Now, the period hardly matters for anything except the pain that comes with it and the PMS that announces its arrival. Whenever I visit home, Amma is also so chilled out that she hardly bothers when I tell her I’m on my period. I remember the wry smile she had on her face when I told her that I went to the temple with the friend who was visiting, because I couldn’t see a reason as to why he should know I’m on my period and hence “may not” visit a temple. For the first time in my life I swallowed period delaying tablets last year to participate in a family ritual (and the only reason I did it was because I found the idea of sitting outside while the rituals happened inside humiliating), and I swore after that I would never ever take those again – unless it’s for some much-awaited trip that involves water-related fun!


Very much aathulaiye iruppen, thank you.

(This post crosses my self-imposed word limit of 500, but like we'd argue with our English teachers, word limits come with a flexibility of an extra 100 words)

(literally, the girl next door, in Tamil typically spoken by Brahmins)

Let’s start off by saying I’ve lived a life of privilege: born into a middle class, Indian upper caste family, with parents who didn’t think twice about my education, or bemoan the fact that their second child, me, was also a girl, and gave me three massive boosts in life:

1    independence to go out on my own
2.   an overseas education at 17
3.   allowing me to marry someone I “found”

And this someone I married, right now, has never stopped me from doing anything I’ve wanted to. And gives no place for sexism in our house or our relationship. He’s been super supportive in my decision to quit my job to figure out what next.

For all intents and purposes, the most important stakeholders in my life have been extremely kind to me. And I recognize these are things I’ve taken for granted that unfortunately very few others can.

BUT – all the same, there are little pesky things that nibble at everyday peace, which purely have to do with my gender. These come from not just from family, but friends, colleagues, others who feel they have any kind of a say in my life. The expectation to cook, somewhere be ‘respectful’ to my husband, the idea that ‘it’s okay’ that I take a break from my job because I’m  a woman and can afford that luxury (again, keeping in mind the privileges I listed earlier).

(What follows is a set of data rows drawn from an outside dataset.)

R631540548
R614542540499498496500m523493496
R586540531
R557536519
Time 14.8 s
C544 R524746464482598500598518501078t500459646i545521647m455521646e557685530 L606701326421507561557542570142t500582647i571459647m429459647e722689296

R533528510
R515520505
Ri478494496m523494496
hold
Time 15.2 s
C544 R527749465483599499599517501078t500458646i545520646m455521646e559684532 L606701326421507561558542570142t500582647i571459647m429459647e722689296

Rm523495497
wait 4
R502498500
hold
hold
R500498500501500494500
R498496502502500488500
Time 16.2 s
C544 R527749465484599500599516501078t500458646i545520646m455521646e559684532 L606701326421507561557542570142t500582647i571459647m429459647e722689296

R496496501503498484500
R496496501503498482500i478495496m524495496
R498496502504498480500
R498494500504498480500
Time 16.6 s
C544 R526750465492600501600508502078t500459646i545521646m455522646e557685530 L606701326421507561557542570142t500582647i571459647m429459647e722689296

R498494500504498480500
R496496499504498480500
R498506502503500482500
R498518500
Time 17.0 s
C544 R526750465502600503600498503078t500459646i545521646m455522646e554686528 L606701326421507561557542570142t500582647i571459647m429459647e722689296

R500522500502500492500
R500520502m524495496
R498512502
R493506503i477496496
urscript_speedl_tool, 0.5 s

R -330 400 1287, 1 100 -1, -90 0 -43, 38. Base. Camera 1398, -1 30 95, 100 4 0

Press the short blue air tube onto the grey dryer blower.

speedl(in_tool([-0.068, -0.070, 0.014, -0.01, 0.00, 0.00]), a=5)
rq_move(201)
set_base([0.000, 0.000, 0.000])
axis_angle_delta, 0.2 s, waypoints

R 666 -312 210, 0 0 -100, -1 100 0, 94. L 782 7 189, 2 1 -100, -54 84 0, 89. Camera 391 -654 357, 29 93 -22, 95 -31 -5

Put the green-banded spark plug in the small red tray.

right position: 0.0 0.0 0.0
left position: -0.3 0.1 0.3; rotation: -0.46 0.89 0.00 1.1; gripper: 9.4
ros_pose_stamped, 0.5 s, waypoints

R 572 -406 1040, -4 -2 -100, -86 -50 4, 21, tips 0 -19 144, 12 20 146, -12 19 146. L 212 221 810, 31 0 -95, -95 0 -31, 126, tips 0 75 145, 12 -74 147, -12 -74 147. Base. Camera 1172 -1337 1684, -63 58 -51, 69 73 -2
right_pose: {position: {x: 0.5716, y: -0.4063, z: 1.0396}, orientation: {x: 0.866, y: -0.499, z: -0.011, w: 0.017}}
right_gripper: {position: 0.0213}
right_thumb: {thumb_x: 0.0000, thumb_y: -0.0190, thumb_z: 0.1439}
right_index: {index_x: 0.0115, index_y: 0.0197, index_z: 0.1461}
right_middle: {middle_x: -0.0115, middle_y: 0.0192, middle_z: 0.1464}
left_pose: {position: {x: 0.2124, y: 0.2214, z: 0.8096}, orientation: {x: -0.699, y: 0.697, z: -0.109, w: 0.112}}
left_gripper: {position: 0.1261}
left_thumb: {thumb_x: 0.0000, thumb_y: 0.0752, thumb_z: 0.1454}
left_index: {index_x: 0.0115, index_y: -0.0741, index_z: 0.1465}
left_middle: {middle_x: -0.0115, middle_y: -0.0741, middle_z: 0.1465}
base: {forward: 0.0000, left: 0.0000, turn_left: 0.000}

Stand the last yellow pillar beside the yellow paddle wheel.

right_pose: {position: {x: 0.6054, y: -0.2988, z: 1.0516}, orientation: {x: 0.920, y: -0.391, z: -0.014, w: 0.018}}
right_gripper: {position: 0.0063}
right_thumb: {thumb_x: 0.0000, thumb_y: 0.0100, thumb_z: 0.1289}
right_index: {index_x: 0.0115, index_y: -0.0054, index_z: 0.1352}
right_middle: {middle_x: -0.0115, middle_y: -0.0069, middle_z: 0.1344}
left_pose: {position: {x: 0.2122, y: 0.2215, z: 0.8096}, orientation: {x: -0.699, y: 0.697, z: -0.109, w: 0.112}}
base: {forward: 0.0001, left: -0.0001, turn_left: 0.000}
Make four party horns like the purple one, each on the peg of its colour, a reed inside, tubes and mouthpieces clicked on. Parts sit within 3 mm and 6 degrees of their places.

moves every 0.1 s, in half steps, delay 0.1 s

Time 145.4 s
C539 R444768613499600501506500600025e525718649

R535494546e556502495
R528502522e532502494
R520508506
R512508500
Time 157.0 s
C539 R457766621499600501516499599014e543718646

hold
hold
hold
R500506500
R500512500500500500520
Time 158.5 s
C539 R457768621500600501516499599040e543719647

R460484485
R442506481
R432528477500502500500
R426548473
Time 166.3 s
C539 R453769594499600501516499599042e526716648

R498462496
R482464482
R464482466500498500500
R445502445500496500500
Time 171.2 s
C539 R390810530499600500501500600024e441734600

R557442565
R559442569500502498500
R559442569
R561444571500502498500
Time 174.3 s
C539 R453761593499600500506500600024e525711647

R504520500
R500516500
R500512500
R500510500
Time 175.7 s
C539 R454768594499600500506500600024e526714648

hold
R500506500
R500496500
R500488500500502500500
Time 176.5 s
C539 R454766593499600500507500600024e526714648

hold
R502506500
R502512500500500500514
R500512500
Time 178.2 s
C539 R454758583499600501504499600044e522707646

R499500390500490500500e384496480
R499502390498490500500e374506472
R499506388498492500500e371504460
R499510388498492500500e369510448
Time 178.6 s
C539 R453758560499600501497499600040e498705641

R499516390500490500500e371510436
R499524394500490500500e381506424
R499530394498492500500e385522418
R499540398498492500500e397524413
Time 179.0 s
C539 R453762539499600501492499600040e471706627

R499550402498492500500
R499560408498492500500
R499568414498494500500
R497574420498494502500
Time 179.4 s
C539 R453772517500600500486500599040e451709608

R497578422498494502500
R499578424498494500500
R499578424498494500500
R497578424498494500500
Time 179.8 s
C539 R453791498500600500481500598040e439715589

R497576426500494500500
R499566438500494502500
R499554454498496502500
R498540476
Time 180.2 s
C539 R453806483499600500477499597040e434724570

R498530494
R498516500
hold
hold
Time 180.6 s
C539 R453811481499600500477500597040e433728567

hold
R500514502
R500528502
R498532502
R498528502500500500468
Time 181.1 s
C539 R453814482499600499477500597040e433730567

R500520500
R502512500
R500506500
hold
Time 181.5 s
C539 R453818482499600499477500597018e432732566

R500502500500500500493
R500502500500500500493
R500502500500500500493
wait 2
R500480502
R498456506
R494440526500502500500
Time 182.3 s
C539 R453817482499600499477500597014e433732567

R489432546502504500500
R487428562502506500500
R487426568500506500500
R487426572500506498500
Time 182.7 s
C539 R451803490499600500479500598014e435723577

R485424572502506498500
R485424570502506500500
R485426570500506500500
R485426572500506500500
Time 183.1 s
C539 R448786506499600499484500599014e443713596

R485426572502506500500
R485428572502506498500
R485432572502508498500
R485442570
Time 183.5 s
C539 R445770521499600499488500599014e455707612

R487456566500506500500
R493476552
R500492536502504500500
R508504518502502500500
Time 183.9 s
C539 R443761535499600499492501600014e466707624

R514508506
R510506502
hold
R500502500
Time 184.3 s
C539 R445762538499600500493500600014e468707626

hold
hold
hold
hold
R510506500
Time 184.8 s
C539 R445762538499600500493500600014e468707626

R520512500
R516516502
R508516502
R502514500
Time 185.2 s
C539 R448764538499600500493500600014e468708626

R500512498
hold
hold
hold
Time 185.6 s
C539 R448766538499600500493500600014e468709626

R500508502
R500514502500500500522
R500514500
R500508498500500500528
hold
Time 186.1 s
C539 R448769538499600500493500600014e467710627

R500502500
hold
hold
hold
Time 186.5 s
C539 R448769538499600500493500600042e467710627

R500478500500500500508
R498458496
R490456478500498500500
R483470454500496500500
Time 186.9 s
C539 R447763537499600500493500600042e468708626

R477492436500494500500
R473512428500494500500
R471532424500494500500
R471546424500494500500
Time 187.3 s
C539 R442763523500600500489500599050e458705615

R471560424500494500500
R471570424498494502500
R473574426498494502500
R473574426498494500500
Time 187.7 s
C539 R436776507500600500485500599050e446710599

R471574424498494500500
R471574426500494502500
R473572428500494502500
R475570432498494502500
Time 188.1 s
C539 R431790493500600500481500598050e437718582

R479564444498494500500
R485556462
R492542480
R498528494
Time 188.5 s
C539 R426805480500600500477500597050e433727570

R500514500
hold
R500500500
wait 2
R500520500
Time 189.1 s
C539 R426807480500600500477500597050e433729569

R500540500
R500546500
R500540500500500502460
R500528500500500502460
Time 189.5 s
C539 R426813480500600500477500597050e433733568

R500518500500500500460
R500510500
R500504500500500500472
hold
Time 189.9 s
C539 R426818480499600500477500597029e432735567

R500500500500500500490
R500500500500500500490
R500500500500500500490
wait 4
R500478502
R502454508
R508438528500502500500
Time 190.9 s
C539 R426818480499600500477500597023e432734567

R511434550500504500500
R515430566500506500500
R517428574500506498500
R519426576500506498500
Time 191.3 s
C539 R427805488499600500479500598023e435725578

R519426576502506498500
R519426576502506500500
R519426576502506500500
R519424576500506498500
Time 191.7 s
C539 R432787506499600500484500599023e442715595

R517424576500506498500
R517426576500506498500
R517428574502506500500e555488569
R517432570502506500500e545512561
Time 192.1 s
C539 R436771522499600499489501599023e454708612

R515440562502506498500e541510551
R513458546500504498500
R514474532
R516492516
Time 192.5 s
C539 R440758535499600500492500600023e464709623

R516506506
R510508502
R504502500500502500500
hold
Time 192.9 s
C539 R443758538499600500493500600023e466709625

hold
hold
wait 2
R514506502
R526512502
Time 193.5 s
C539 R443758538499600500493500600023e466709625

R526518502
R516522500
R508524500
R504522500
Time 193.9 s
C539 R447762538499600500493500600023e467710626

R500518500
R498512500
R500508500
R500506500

I’ll be lying if I say I’m not co-opting into some of these privileges. Despite being a self-aware, independent feminist, I grant myself some privileges because of my gender.

This series is an attempt to write about some of these that cross my mind. I’m not giving a number to this series; just a few rules, to keep me going:
1.     Each post will be no longer than 500 words
2.     As long as I’m writing (and am voluntarily unemployed), I will have at least one post a week
3.     This is all based on true events, primarily things that have happened to me
4.     As far as possible, I’ll try to make it fun! While feminism is a very serious subject, and I FULLY endorse it, I want to make sure I also lead a sane life by giving myself a break, asking questions, making un-feminist decisions with as much cognizance of my basket of choices as possible. I want to raise questions fundamental to feminism, but not want to get into jargon.
5.     Oh, and this is intensely personal, so if you’re going to get squeamish reading certain things, you have the option to leave my page.
6.     Finally, family and husband, I love you very much, and what I write here does in no way express any doubts on the love you have for me.

Out of pure lack of confidence in my ability to follow such goals in recent times, I’m only going to start posting these when I’m done with at least three additional entries!